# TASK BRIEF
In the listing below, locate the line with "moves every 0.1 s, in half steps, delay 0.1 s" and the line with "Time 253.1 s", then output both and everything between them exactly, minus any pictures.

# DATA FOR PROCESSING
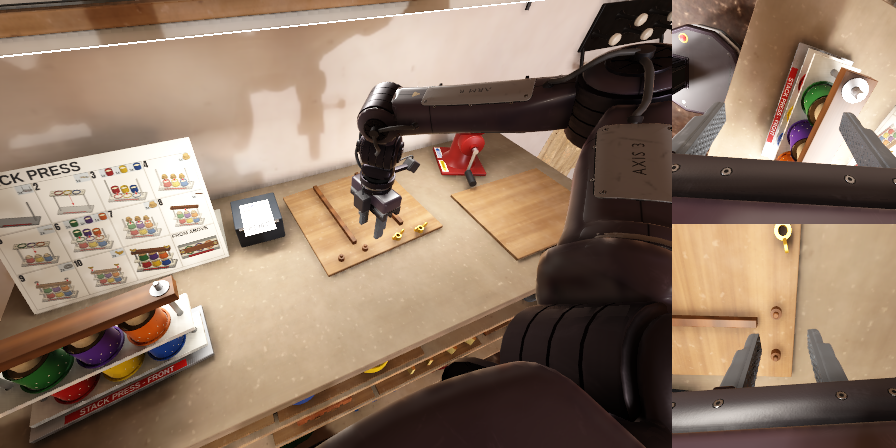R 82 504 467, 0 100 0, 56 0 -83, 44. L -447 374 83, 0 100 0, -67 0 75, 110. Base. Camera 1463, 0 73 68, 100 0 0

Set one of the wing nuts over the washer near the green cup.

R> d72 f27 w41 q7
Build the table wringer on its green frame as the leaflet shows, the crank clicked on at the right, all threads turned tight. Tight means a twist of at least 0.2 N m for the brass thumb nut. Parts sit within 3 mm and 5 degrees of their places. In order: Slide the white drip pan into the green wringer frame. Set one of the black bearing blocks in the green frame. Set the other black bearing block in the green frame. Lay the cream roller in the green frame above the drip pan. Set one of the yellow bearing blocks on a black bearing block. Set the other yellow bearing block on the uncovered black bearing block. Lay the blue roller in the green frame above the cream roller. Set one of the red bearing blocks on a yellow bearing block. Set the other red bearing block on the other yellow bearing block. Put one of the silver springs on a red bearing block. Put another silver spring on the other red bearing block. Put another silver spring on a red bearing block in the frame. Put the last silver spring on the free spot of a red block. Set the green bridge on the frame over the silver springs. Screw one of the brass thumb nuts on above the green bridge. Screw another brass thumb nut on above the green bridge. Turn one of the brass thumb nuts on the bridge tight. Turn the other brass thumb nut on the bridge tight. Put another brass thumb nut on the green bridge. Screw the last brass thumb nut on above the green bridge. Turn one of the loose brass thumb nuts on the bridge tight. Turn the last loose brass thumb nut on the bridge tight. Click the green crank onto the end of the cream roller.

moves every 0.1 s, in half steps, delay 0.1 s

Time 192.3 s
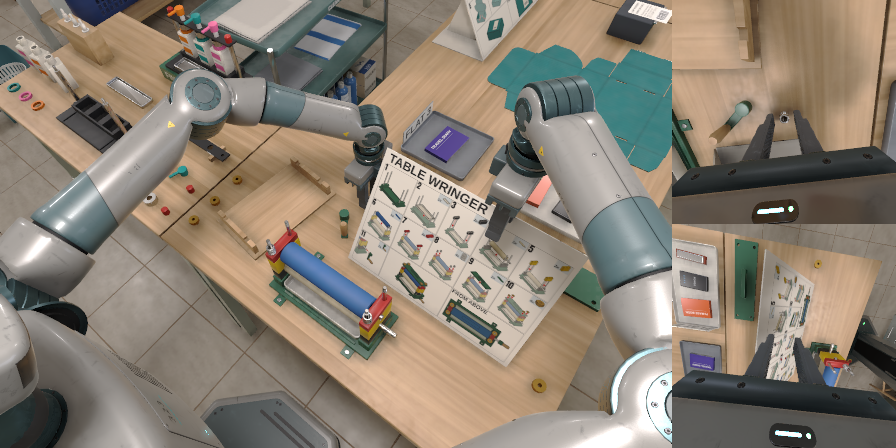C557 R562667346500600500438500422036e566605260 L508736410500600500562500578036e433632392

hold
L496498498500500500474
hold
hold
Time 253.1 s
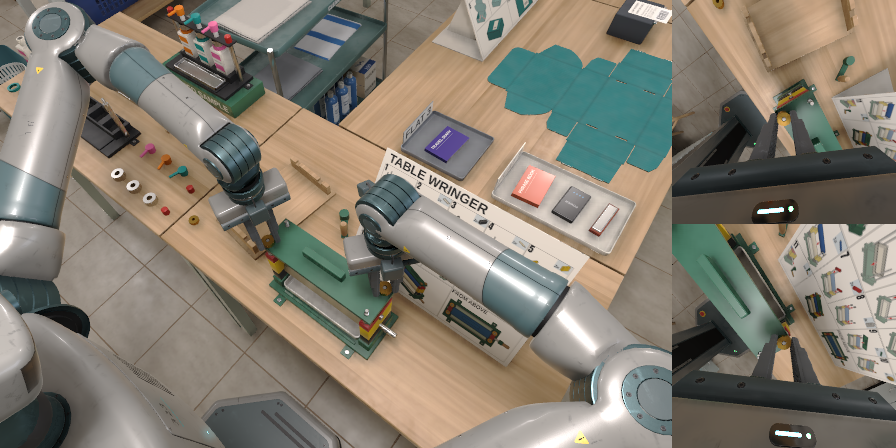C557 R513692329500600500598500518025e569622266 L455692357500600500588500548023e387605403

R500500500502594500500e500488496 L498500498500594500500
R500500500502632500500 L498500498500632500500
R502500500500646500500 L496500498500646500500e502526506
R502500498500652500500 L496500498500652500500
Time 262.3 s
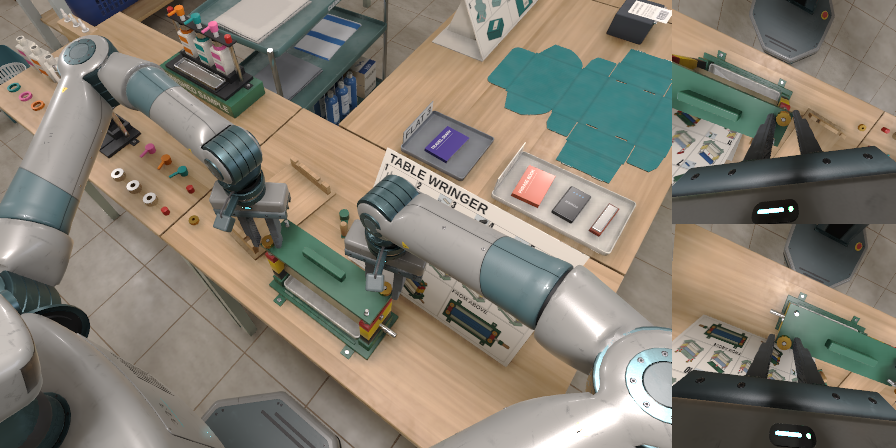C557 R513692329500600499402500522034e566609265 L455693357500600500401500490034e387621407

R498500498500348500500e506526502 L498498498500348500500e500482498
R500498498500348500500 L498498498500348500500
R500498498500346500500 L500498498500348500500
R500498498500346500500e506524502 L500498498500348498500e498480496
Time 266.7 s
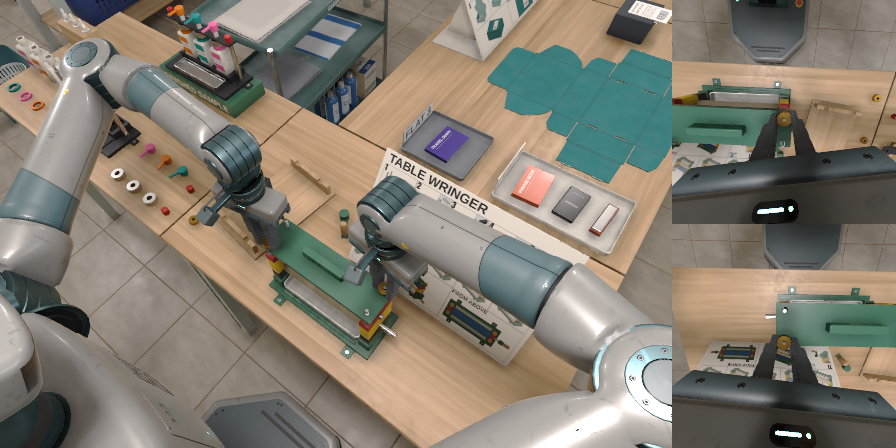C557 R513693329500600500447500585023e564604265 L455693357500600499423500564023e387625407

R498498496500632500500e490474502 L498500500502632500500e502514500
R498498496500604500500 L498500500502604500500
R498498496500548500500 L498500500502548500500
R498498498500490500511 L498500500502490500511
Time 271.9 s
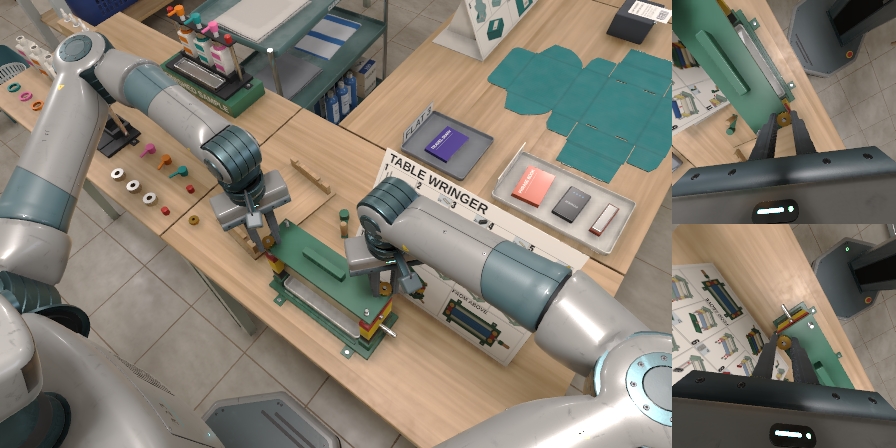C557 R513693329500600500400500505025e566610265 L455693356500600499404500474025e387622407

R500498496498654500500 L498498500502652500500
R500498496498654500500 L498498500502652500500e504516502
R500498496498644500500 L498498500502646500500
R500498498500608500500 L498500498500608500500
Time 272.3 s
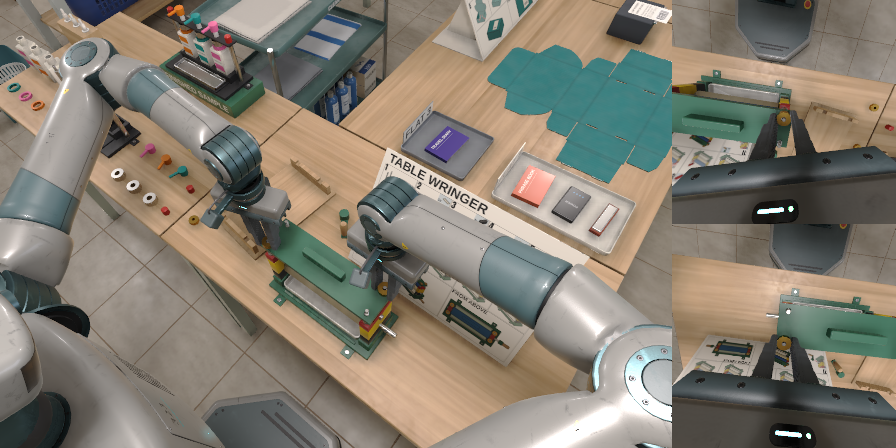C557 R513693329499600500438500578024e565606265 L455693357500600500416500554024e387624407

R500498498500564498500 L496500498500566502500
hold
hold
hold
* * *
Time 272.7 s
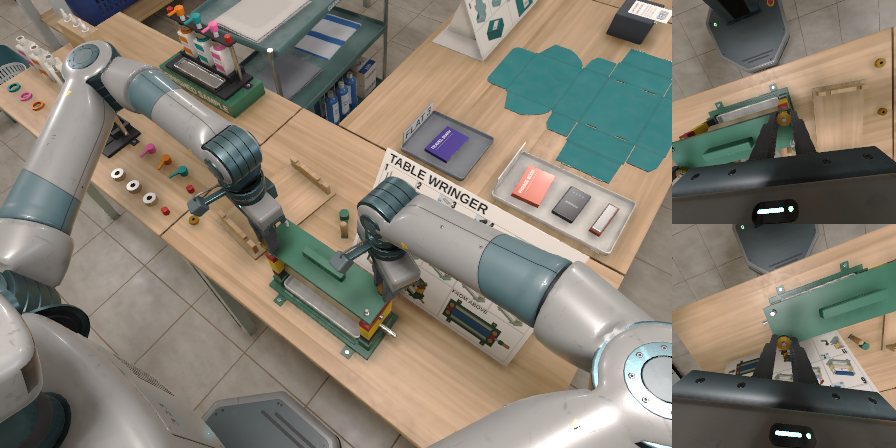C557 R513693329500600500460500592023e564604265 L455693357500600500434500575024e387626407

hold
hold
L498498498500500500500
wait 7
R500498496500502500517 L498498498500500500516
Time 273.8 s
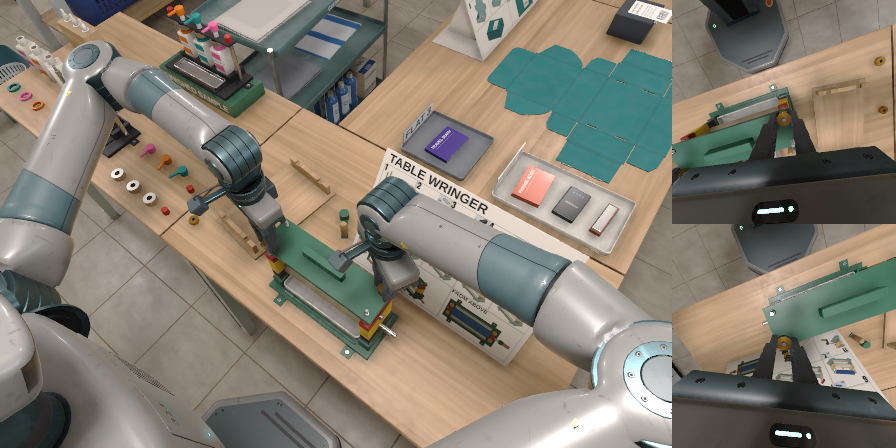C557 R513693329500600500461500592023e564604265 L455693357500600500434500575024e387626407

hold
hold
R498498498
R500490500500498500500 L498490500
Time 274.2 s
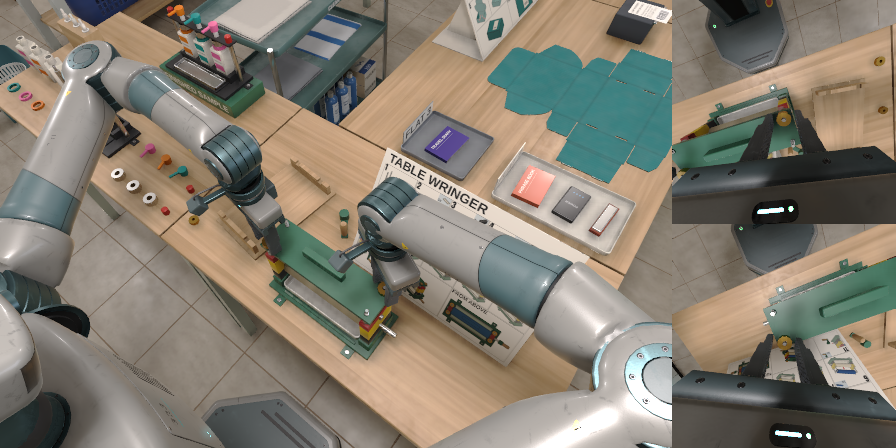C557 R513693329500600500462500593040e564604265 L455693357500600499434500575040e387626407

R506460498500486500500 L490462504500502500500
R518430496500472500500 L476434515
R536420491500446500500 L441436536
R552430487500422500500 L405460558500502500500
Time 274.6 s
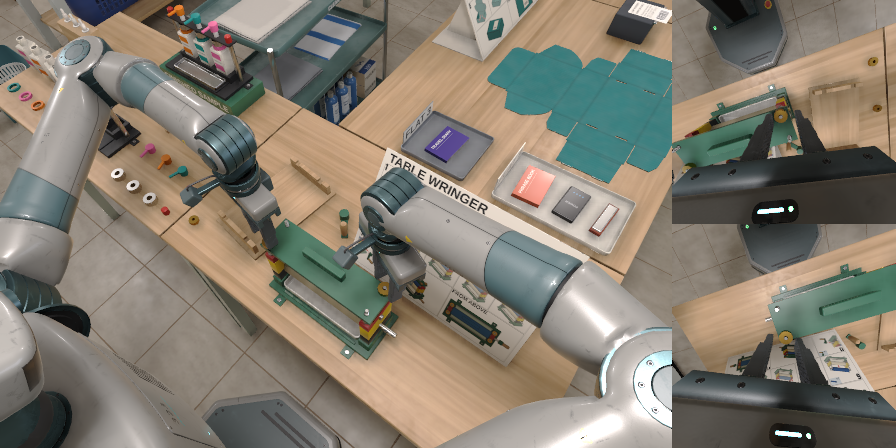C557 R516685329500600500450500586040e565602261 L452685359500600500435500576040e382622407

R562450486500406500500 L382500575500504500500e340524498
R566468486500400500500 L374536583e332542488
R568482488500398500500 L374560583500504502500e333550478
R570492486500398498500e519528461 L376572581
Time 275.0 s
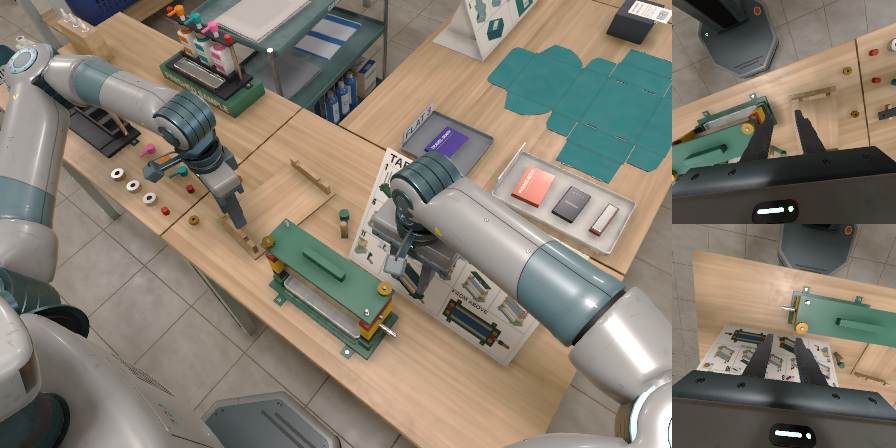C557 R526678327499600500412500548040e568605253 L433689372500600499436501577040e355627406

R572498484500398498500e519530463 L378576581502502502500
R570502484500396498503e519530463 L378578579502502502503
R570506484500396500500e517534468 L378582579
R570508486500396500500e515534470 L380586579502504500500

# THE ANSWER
moves every 0.1 s, in half steps, delay 0.1 s

Time 192.3 s
C557 R562667346500600500438500422036e566605260 L508736410500600500562500578036e433632392

hold
L496498498500500500474
hold
hold
Time 253.1 s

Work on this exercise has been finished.